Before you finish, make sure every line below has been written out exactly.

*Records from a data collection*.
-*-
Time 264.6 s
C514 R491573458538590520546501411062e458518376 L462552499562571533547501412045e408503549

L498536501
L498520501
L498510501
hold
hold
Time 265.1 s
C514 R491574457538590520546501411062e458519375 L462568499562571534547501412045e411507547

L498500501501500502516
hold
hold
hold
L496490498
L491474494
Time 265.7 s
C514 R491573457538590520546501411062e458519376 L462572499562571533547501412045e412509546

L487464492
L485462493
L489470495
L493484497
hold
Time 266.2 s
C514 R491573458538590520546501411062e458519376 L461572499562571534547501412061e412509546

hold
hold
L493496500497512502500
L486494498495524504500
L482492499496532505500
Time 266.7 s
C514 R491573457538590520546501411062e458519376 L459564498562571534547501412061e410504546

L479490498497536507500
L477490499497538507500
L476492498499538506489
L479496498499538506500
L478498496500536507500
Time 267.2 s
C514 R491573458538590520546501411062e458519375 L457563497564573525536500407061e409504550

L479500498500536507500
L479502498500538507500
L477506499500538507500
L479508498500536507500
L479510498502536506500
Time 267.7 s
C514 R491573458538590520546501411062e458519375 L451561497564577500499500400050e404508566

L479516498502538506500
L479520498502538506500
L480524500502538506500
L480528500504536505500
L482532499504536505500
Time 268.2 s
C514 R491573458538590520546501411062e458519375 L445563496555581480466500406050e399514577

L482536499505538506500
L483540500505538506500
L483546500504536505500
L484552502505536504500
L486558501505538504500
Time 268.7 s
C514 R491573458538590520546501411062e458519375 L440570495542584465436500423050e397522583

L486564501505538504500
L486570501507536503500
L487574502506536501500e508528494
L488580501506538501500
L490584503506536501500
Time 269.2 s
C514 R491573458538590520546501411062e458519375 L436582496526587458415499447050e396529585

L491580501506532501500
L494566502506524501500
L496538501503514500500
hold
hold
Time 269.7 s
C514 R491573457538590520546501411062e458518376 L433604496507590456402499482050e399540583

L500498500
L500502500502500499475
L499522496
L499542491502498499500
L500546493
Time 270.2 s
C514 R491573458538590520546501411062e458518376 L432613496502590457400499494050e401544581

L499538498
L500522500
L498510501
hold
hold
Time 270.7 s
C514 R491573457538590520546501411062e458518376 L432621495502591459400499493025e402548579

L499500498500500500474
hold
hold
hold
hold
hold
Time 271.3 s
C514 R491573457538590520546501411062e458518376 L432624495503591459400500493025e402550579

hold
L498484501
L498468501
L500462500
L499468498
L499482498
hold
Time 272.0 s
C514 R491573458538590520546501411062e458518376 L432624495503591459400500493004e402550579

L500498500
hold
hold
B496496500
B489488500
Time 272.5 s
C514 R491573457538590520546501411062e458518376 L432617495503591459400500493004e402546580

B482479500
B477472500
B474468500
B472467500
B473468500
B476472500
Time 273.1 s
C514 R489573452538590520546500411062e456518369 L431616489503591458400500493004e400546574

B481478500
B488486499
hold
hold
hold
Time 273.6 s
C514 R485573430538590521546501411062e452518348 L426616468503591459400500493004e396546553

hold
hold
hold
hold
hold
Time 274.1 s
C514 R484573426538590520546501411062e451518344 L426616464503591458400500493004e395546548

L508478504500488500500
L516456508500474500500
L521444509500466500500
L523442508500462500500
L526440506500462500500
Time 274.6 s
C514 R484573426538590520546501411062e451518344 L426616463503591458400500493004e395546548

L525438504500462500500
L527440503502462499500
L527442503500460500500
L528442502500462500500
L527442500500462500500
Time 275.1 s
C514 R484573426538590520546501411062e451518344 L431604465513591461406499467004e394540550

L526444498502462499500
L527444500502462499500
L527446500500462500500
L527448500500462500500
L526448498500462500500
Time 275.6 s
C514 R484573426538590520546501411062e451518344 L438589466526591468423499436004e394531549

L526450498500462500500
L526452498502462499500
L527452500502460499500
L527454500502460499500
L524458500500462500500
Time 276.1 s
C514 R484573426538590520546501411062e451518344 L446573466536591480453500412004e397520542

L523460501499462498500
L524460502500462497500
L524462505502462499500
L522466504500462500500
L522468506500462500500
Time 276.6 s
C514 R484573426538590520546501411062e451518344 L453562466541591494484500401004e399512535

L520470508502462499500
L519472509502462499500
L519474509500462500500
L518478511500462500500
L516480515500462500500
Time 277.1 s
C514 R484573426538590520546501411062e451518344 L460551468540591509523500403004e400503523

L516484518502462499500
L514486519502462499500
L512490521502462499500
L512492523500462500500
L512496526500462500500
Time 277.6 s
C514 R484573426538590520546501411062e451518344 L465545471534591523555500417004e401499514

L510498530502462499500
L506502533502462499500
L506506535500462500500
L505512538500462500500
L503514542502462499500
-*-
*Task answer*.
Time 264.6 s
C514 R491573458538590520546501411062e458518376 L462552499562571533547501412045e408503549

L498536501
L498520501
L498510501
hold
hold
Time 265.1 s
C514 R491574457538590520546501411062e458519375 L462568499562571534547501412045e411507547

L498500501501500502516
hold
hold
hold
L496490498
L491474494
Time 265.7 s
C514 R491573457538590520546501411062e458519376 L462572499562571533547501412045e412509546

L487464492
L485462493
L489470495
L493484497
hold
Time 266.2 s
C514 R491573458538590520546501411062e458519376 L461572499562571534547501412061e412509546

hold
hold
L493496500497512502500
L486494498495524504500
L482492499496532505500
Time 266.7 s
C514 R491573457538590520546501411062e458519376 L459564498562571534547501412061e410504546

L479490498497536507500
L477490499497538507500
L476492498499538506489
L479496498499538506500
L478498496500536507500
Time 267.2 s
C514 R491573458538590520546501411062e458519375 L457563497564573525536500407061e409504550

L479500498500536507500
L479502498500538507500
L477506499500538507500
L479508498500536507500
L479510498502536506500
Time 267.7 s
C514 R491573458538590520546501411062e458519375 L451561497564577500499500400050e404508566

L479516498502538506500
L479520498502538506500
L480524500502538506500
L480528500504536505500
L482532499504536505500
Time 268.2 s
C514 R491573458538590520546501411062e458519375 L445563496555581480466500406050e399514577

L482536499505538506500
L483540500505538506500
L483546500504536505500
L484552502505536504500
L486558501505538504500
Time 268.7 s
C514 R491573458538590520546501411062e458519375 L440570495542584465436500423050e397522583

L486564501505538504500
L486570501507536503500
L487574502506536501500e508528494
L488580501506538501500
L490584503506536501500
Time 269.2 s
C514 R491573458538590520546501411062e458519375 L436582496526587458415499447050e396529585

L491580501506532501500
L494566502506524501500
L496538501503514500500
hold
hold
Time 269.7 s
C514 R491573457538590520546501411062e458518376 L433604496507590456402499482050e399540583

L500498500
L500502500502500499475
L499522496
L499542491502498499500
L500546493
Time 270.2 s
C514 R491573458538590520546501411062e458518376 L432613496502590457400499494050e401544581

L499538498
L500522500
L498510501
hold
hold
Time 270.7 s
C514 R491573457538590520546501411062e458518376 L432621495502591459400499493025e402548579

L499500498500500500474
hold
hold
hold
hold
hold
Time 271.3 s
C514 R491573457538590520546501411062e458518376 L432624495503591459400500493025e402550579

hold
L498484501
L498468501
L500462500
L499468498
L499482498
hold
Time 272.0 s
C514 R491573458538590520546501411062e458518376 L432624495503591459400500493004e402550579

L500498500
hold
hold
B496496500
B489488500
Time 272.5 s
C514 R491573457538590520546501411062e458518376 L432617495503591459400500493004e402546580

B482479500
B477472500
B474468500
B472467500
B473468500
B476472500
Time 273.1 s
C514 R489573452538590520546500411062e456518369 L431616489503591458400500493004e400546574

B481478500
B488486499
hold
hold
hold
Time 273.6 s
C514 R485573430538590521546501411062e452518348 L426616468503591459400500493004e396546553

hold
hold
hold
hold
hold
Time 274.1 s
C514 R484573426538590520546501411062e451518344 L426616464503591458400500493004e395546548

L508478504500488500500
L516456508500474500500
L521444509500466500500
L523442508500462500500
L526440506500462500500
Time 274.6 s
C514 R484573426538590520546501411062e451518344 L426616463503591458400500493004e395546548

L525438504500462500500
L527440503502462499500
L527442503500460500500
L528442502500462500500
L527442500500462500500
Time 275.1 s
C514 R484573426538590520546501411062e451518344 L431604465513591461406499467004e394540550

L526444498502462499500
L527444500502462499500
L527446500500462500500
L527448500500462500500
L526448498500462500500
Time 275.6 s
C514 R484573426538590520546501411062e451518344 L438589466526591468423499436004e394531549

L526450498500462500500
L526452498502462499500
L527452500502460499500
L527454500502460499500
L524458500500462500500
Time 276.1 s
C514 R484573426538590520546501411062e451518344 L446573466536591480453500412004e397520542

L523460501499462498500
L524460502500462497500
L524462505502462499500
L522466504500462500500
L522468506500462500500
Time 276.6 s
C514 R484573426538590520546501411062e451518344 L453562466541591494484500401004e399512535

L520470508502462499500
L519472509502462499500
L519474509500462500500
L518478511500462500500
L516480515500462500500
Time 277.1 s
C514 R484573426538590520546501411062e451518344 L460551468540591509523500403004e400503523

L516484518502462499500
L514486519502462499500
L512490521502462499500
L512492523500462500500
L512496526500462500500
Time 277.6 s
C514 R484573426538590520546501411062e451518344 L465545471534591523555500417004e401499514

L510498530502462499500
L506502533502462499500
L506506535500462500500
L505512538500462500500
L503514542502462499500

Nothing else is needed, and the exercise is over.